The economic cost caused by weather events in Canada is increasing, and according to regional modelers, the damage and losses are rising faster than in most places in the Americas. Furthermore, the pace at which insured weather-related losses are rising in Canada is more than double the global rate.

As we look back at Canada recent economic losses caused by disaster events,  it is striking to see how quickly climate shocks are weakening the national economy. Based on the data available, over the last 10 years, Canada has been losing two to five per cent of its GDP because of climate events. This number captures both direct and indirect cost but does not capture secondary cost which are more difficult to assess. It also shows a lack of national resiliency and proactive prevention.

National data challenges

Part of the problem is the limited availability of risk data which makes it difficult to provide a comprehensive analysis on climate risk, exposure, and vulnerability. It also makes it impossible to devise effective risk management plans. This is also the result of the overall lacking focus on resiliency and prevention.

A country or a company that invests in resiliency, performs systematic risk assessment, performs Post Disaster Needs Assessment (when an event occurs), and develop risk transfer mechanism to integrate the capital markets in the mitigation space. These exercises help countries better understand and price its risk while developing accurate forecasting and mitigation measures. For instance, using risk assessments to inform land-use planning will help to reduce or avoid risk from some of the most destructive hazards. If hazards are inevitable, Canada can develop and enforce building codes and risk transfer tools to better prepare cities to absorb the impact of disasters and limit the economic shocks.

Talking about decarbonization  

Canada came out of the Glasgow COP26 Global Climate summit of 2021 with strong commitments to meet its net-zero target by 20250. The country has committed to reduce its economy carbon intensity by 45 per cent, tackling the most polluting sectors such as gas, oil and transport, by 2035 through the 2030 Canadian Emissions Reduction Plan.

graph showing emissions trajectory

Source: Environment and Climate Change Canada

The problem with these commitments at global events, is they sometimes don’t convert to policy change at home, particularly in time of crisis like these where the government is dealing with high inflation and social and economic challenges.
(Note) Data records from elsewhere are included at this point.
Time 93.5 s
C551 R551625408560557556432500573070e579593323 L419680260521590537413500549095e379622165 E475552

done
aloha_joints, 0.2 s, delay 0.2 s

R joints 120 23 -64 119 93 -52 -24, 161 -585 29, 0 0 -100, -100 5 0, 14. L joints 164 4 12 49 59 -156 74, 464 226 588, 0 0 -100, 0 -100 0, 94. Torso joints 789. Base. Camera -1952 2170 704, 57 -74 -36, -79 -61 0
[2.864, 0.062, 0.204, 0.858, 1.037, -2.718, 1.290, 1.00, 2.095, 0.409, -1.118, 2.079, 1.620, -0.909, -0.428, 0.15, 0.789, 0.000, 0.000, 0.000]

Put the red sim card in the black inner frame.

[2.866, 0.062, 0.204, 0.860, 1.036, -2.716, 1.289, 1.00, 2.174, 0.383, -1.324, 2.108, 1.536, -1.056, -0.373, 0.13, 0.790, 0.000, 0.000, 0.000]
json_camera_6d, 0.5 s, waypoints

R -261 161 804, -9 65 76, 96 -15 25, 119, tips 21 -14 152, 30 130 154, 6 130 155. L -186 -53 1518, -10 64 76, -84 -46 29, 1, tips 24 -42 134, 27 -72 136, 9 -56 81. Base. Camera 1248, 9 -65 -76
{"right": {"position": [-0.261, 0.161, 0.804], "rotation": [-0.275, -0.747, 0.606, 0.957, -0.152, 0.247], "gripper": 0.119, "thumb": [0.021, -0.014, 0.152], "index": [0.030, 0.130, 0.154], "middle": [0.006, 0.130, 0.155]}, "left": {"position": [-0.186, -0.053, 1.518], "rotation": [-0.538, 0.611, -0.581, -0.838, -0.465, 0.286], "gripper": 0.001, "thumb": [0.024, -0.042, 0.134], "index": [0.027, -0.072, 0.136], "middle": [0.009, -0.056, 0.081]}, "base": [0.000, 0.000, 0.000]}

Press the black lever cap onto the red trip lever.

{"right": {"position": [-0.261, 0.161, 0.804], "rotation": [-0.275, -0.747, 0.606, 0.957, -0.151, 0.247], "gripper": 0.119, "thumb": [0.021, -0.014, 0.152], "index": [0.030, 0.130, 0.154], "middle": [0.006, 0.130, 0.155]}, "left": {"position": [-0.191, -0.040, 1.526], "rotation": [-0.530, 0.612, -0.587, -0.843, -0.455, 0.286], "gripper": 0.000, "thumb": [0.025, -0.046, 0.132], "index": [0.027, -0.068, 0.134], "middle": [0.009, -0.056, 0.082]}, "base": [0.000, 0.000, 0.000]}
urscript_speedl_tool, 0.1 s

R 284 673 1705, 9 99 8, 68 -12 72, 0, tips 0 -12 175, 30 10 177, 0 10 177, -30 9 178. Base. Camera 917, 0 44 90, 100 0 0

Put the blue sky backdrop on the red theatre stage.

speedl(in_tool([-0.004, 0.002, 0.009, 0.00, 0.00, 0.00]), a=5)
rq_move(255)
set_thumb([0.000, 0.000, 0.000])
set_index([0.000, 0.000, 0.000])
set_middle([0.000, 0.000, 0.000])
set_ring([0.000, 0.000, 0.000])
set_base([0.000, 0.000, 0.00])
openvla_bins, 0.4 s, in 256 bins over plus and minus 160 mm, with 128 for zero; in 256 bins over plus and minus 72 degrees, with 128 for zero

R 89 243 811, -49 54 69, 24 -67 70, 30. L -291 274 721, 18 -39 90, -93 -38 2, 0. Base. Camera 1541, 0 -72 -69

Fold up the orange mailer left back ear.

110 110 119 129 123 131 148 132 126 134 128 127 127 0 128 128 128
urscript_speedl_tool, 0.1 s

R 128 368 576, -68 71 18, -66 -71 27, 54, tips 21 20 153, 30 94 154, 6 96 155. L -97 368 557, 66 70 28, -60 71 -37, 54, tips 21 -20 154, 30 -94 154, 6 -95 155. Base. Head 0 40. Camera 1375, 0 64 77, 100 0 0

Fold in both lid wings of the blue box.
To reach its decarbonization targets, the climate issue needs to be de-politicized and should secure a strong cooperation between corporations, capital markets and political parties. As Canadians think of this transition, it is useful to look at Norway, a country with many similarities to Canada in terms of its economic base, which has made massive strides in decarbonizing the transport sector.

Norway has done this by been leveraging its deep energy expertise to transition to cleaner transportation. Last year two-thirds of new cars bought in Norway were electric (these cars don’t produce carbon and their electricity is all produced by hydropower). In 2011, this number was only three per cent. This transition is happening because the government got the policies right. EVs are as affordable as the regular cars, and benefit from incentive such as lower tolls for EV. Conversely, high polluting cars are taxed heavily.  This is certainly a model that we should all learn from as it is making Norway more competitive and technologically advanced.

On the private sector side, Canadian financial institution with $8 trillion in global assets have committed to Net Zero by 2050. However, investment into green projects is still much lower than the $60 billion per year estimated that Canada needs to reach net zero by 2050.

The Great Canadian Restart: How 2022 can spark an era of greener, more  robust growth

Source: RBC-The Great Canadian Restart

Another indicator demonstrating the slower adoption of green growth and climate friendly policy in Canada its Environmental, Social and Governance (ESG) slow adoption. Less than 10 per cent of Canadian firms plan to measure their environmental footprint over the next two years. This is in clear contrast with the over 50 per cent of the United States which shows an increase interest in measuring their ESG score. This is also the result of more assertive disclosure and reporting rules being rolled out by the U.S. regulators.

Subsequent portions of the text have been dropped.